On Tue, Mar 30, 2010 at 10:47 PM, James Golick <ja...@gmail.com> wrote:
> We are starting to use cassandra to power our activity feed. The way we
> organize our data is simple. "Event"s live in a CF called Events and are
> keyed by a UUID. The timelines themselves live in a CF called Timelines,
> which is keyed by user id (i.e. "1229") and contains a event uuids as column
> names (sorted by TimeUUIDType).
> To load a feed, we get a slice of the timeline CF for that user, then
> multiget all of the corresponding events.

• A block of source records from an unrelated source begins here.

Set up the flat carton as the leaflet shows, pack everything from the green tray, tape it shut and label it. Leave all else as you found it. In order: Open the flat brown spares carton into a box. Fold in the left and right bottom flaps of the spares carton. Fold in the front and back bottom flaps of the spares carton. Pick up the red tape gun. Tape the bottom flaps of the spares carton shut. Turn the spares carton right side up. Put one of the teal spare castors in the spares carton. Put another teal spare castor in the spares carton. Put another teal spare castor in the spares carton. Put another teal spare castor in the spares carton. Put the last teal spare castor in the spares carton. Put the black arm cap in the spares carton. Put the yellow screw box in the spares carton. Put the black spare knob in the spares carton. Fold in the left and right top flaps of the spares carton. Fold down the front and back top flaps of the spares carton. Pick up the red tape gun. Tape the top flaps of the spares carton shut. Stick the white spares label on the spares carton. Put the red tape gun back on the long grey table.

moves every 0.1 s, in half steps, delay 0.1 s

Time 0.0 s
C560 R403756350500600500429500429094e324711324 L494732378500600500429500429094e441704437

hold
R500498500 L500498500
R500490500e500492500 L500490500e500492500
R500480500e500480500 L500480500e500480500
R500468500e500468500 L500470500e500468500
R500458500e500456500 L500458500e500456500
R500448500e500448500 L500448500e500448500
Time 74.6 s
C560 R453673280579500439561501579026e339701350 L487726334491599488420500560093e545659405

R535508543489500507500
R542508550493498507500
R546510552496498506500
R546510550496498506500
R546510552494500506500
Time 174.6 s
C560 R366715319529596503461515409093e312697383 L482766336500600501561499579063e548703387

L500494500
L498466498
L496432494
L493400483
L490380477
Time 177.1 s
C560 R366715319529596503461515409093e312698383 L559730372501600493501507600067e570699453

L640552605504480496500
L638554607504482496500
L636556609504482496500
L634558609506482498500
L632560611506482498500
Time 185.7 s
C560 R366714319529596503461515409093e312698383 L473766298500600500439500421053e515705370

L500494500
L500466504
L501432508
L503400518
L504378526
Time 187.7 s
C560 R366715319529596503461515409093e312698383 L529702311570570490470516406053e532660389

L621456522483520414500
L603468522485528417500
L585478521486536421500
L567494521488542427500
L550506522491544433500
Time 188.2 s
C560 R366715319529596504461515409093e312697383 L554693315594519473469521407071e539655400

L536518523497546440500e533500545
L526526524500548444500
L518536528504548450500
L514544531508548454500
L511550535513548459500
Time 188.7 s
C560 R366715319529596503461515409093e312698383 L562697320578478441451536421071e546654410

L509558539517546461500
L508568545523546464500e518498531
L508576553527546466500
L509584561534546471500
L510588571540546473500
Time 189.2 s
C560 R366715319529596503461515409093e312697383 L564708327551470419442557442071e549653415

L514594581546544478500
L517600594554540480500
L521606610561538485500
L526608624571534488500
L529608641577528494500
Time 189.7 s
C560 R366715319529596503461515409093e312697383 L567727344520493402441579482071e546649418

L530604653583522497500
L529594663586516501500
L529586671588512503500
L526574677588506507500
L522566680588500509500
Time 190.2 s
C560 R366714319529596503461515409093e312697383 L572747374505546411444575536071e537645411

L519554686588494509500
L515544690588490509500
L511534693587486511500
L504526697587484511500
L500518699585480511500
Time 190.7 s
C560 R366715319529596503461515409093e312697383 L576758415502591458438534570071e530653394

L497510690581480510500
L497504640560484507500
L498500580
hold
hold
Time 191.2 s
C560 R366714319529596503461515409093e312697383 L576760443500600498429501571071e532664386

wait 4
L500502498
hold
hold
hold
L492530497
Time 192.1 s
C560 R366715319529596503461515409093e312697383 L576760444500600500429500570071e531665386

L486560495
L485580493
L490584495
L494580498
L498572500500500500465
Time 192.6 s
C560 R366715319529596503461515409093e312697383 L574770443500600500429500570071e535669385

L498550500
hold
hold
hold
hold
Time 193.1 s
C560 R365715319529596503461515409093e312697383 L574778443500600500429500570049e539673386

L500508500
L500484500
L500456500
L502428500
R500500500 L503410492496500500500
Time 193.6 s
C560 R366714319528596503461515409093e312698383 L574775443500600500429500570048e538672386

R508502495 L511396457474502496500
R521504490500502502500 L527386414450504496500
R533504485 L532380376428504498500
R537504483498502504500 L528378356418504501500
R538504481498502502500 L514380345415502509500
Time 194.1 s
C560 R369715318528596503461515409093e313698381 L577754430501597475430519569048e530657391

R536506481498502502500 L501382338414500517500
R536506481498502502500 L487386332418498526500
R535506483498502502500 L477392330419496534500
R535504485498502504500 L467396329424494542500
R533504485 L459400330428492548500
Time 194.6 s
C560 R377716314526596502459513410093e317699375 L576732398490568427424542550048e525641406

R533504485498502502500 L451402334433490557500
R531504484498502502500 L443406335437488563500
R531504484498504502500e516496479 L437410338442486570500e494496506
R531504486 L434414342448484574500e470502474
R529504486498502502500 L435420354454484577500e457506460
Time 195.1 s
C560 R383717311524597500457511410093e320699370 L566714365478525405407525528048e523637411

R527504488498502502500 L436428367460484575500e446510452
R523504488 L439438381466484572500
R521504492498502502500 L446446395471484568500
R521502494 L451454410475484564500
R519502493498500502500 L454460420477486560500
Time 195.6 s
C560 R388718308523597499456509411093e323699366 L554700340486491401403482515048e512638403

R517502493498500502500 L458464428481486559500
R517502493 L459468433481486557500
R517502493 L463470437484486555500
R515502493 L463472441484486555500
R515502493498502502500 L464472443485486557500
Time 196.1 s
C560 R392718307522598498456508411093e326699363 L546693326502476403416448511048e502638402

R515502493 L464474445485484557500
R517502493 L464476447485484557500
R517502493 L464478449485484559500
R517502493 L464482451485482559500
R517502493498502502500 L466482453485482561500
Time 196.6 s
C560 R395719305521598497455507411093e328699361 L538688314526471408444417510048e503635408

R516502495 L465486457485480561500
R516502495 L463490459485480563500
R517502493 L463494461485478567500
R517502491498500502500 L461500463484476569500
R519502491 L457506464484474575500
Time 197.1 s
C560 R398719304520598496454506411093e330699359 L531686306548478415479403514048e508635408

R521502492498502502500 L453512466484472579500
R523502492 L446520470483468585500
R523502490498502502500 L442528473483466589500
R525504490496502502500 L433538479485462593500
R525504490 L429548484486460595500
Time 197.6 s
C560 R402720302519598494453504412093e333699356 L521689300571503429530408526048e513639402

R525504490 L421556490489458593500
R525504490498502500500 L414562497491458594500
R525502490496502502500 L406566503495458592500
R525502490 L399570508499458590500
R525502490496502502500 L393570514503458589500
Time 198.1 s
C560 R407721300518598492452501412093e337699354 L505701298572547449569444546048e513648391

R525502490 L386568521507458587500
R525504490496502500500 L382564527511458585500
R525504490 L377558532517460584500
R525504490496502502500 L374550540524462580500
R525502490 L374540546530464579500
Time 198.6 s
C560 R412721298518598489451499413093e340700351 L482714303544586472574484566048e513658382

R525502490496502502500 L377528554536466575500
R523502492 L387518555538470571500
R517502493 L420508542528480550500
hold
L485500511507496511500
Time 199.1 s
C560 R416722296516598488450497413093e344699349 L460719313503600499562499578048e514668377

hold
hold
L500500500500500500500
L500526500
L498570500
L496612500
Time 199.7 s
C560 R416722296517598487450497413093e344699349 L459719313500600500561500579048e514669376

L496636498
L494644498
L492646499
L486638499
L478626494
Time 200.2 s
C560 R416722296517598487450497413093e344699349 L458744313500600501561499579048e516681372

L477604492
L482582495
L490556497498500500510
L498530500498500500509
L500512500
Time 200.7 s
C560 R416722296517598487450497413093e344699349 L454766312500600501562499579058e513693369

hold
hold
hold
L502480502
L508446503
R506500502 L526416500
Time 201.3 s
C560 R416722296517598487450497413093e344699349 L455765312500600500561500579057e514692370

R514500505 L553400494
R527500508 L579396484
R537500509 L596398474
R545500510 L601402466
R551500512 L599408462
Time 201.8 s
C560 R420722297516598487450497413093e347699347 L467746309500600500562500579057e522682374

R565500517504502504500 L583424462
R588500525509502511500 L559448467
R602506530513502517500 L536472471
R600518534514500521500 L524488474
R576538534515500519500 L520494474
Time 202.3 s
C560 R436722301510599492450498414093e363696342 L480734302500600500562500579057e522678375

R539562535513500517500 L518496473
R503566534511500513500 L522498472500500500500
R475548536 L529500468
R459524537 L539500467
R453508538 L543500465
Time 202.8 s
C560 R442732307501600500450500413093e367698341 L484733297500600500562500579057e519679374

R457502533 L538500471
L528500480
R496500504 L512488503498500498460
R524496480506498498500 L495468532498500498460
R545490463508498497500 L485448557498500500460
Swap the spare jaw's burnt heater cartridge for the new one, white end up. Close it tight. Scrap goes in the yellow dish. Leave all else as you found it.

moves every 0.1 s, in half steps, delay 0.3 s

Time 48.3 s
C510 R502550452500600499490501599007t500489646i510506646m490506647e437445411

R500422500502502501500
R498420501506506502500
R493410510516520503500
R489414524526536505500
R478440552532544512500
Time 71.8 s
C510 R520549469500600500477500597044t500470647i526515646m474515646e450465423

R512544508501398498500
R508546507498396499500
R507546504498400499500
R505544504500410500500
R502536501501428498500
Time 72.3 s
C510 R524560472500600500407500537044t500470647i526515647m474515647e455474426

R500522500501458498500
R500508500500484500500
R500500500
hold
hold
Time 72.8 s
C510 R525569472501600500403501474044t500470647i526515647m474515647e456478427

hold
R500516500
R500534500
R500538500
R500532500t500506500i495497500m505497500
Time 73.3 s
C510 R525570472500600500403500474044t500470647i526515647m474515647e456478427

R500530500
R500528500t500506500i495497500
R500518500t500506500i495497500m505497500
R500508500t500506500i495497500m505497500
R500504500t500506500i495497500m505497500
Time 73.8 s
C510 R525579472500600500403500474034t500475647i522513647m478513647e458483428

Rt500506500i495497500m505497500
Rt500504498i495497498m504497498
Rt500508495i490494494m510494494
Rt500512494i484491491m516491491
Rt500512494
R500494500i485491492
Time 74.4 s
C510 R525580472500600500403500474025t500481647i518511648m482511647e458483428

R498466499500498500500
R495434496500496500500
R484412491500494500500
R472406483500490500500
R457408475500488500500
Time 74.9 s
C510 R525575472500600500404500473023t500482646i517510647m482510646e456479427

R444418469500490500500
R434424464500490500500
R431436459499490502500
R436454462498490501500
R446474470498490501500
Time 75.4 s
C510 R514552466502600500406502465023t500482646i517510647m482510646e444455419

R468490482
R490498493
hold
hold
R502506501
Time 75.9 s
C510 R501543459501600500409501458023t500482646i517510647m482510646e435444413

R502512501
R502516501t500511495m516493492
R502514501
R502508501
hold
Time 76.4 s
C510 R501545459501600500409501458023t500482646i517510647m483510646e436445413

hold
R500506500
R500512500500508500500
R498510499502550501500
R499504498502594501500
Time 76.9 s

> Loading the slice of the timeline is reasonably fast at 4-6ms. But,
> multigetting the events is terribly slow - on the order of 35-100ms.
> To alleviate the problem, we write events through to memcached and use a
> memcached multiget in front of the cassandra multiget. We have enough cache
> space to get upwards of a 99% hit rate, which makes loading the events
> extremely fast, but it would be nice to make use of the 24GB of memory in
> our cassandra nodes.
> We're on 0.6, and I've enabled the row cache. It seems to have data in it,
> but it's still slow.
> So, am I doing something wrong, or is this the expected perf?